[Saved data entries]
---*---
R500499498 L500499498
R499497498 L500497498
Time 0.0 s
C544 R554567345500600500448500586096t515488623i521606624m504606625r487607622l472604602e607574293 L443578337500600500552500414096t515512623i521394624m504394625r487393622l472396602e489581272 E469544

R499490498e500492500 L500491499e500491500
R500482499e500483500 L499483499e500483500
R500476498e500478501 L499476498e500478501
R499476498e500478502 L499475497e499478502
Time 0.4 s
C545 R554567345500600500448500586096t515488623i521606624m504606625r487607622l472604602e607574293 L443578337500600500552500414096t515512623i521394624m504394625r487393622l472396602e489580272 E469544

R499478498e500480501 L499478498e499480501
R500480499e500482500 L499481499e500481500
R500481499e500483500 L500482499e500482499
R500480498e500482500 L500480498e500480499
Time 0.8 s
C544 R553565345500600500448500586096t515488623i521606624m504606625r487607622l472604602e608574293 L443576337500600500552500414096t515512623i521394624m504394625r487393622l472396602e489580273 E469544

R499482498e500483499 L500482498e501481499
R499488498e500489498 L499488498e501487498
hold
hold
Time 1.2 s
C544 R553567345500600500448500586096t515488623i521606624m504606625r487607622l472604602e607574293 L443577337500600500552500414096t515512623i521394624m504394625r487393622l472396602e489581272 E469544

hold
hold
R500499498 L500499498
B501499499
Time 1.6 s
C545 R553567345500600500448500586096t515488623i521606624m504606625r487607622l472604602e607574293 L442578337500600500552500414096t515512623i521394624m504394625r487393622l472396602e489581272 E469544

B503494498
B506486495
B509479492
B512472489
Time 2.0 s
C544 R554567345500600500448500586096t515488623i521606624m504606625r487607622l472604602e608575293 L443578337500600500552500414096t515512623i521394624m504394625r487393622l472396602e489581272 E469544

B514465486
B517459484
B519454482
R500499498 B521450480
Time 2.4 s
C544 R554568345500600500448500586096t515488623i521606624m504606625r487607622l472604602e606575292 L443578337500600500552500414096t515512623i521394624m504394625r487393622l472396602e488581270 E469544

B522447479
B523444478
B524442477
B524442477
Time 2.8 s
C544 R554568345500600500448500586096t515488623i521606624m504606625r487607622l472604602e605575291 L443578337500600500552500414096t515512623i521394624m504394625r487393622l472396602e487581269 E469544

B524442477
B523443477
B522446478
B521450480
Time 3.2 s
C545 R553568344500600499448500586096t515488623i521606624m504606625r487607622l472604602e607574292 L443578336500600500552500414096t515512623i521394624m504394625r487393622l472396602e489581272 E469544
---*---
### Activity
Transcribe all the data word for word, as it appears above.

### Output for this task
R500499498 L500499498
R499497498 L500497498
Time 0.0 s
C544 R554567345500600500448500586096t515488623i521606624m504606625r487607622l472604602e607574293 L443578337500600500552500414096t515512623i521394624m504394625r487393622l472396602e489581272 E469544

R499490498e500492500 L500491499e500491500
R500482499e500483500 L499483499e500483500
R500476498e500478501 L499476498e500478501
R499476498e500478502 L499475497e499478502
Time 0.4 s
C545 R554567345500600500448500586096t515488623i521606624m504606625r487607622l472604602e607574293 L443578337500600500552500414096t515512623i521394624m504394625r487393622l472396602e489580272 E469544

R499478498e500480501 L499478498e499480501
R500480499e500482500 L499481499e500481500
R500481499e500483500 L500482499e500482499
R500480498e500482500 L500480498e500480499
Time 0.8 s
C544 R553565345500600500448500586096t515488623i521606624m504606625r487607622l472604602e608574293 L443576337500600500552500414096t515512623i521394624m504394625r487393622l472396602e489580273 E469544

R499482498e500483499 L500482498e501481499
R499488498e500489498 L499488498e501487498
hold
hold
Time 1.2 s
C544 R553567345500600500448500586096t515488623i521606624m504606625r487607622l472604602e607574293 L443577337500600500552500414096t515512623i521394624m504394625r487393622l472396602e489581272 E469544

hold
hold
R500499498 L500499498
B501499499
Time 1.6 s
C545 R553567345500600500448500586096t515488623i521606624m504606625r487607622l472604602e607574293 L442578337500600500552500414096t515512623i521394624m504394625r487393622l472396602e489581272 E469544

B503494498
B506486495
B509479492
B512472489
Time 2.0 s
C544 R554567345500600500448500586096t515488623i521606624m504606625r487607622l472604602e608575293 L443578337500600500552500414096t515512623i521394624m504394625r487393622l472396602e489581272 E469544

B514465486
B517459484
B519454482
R500499498 B521450480
Time 2.4 s
C544 R554568345500600500448500586096t515488623i521606624m504606625r487607622l472604602e606575292 L443578337500600500552500414096t515512623i521394624m504394625r487393622l472396602e488581270 E469544

B522447479
B523444478
B524442477
B524442477
Time 2.8 s
C544 R554568345500600500448500586096t515488623i521606624m504606625r487607622l472604602e605575291 L443578337500600500552500414096t515512623i521394624m504394625r487393622l472396602e487581269 E469544

B524442477
B523443477
B522446478
B521450480
Time 3.2 s
C545 R553568344500600499448500586096t515488623i521606624m504606625r487607622l472604602e607574292 L443578336500600500552500414096t515512623i521394624m504394625r487393622l472396602e489581272 E469544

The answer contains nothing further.